Her potential seemed unlimited. She was only a junior with just two years of running behind her. She hadn't even participated in organized sports before taking up running, preferring instead to dance and play piano. "It didn't ever occur to me that I could do sports," she says. She was a natural.

So what does she do after her junior year? She quits the team. The self-imposed pressure she placed on herself, the battle with pre-race nerves, wore her down, and running was dominating her life. "I wanted to do something else," she says. "That's all anyone would talk to me about. I had done pretty well. I thought where else could I go, even though of course I could have improved. I was tired of it." She spent her senior year on the sideline, but eventually she missed the sport. She began running on her own, then decided to return to competition. She enrolled at the University of Utah and joined the Utes' track team. "I loved to race, and I missed that kind of excitement," she explains. "Also, I thought if I'm going to run for fun -- and I don't like to run for fun -- I'd like to train for something. I thought, I want to go all the way with this. I haven't been burned out since then."

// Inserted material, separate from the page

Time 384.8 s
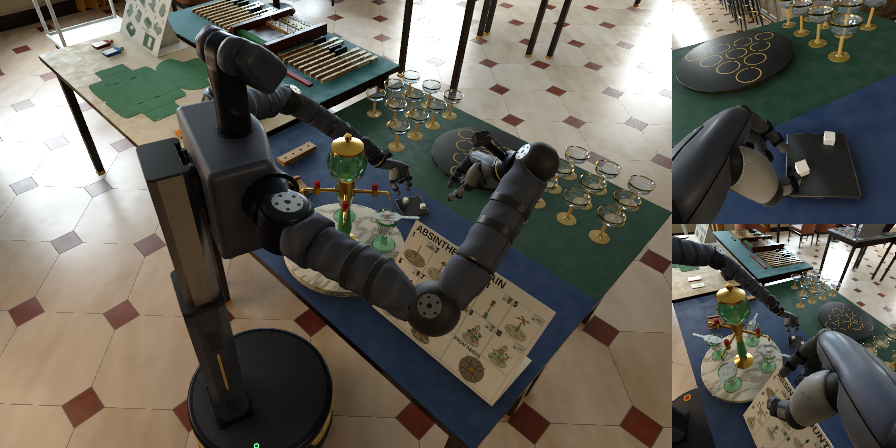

After three years of so-so performances and little improvement at Utah, she transferred to BYU to train with Shane and his stable of national-class runners. Running the 1,500-meter anchor leg on BYU's distance medley relay team at last winter's NCAA indoor meet, she rallied the Cougars from ninth to second and ran a time that was two seconds faster than the winning time in the open 1,500. But no one outside of BYU was prepared for a national title run in which she covered the distance in 4:13.03, breaking a 13-year-old school record set by Olympian Julie Jenkins. "I guess I did appear out of nowhere," says Taylor, who will compete in next weekend's Pre Classic in Eugene, Ore., to tune up for the Olympic Trials.

Along the way, Taylor has learned to control the nerves and pressure that once drove her from the sport. "I'm a lot different now," she says. "I still want to win, but it's more about seeing how good I can be. I still get nervous, but it's more of an excitement because I keep surprising myself."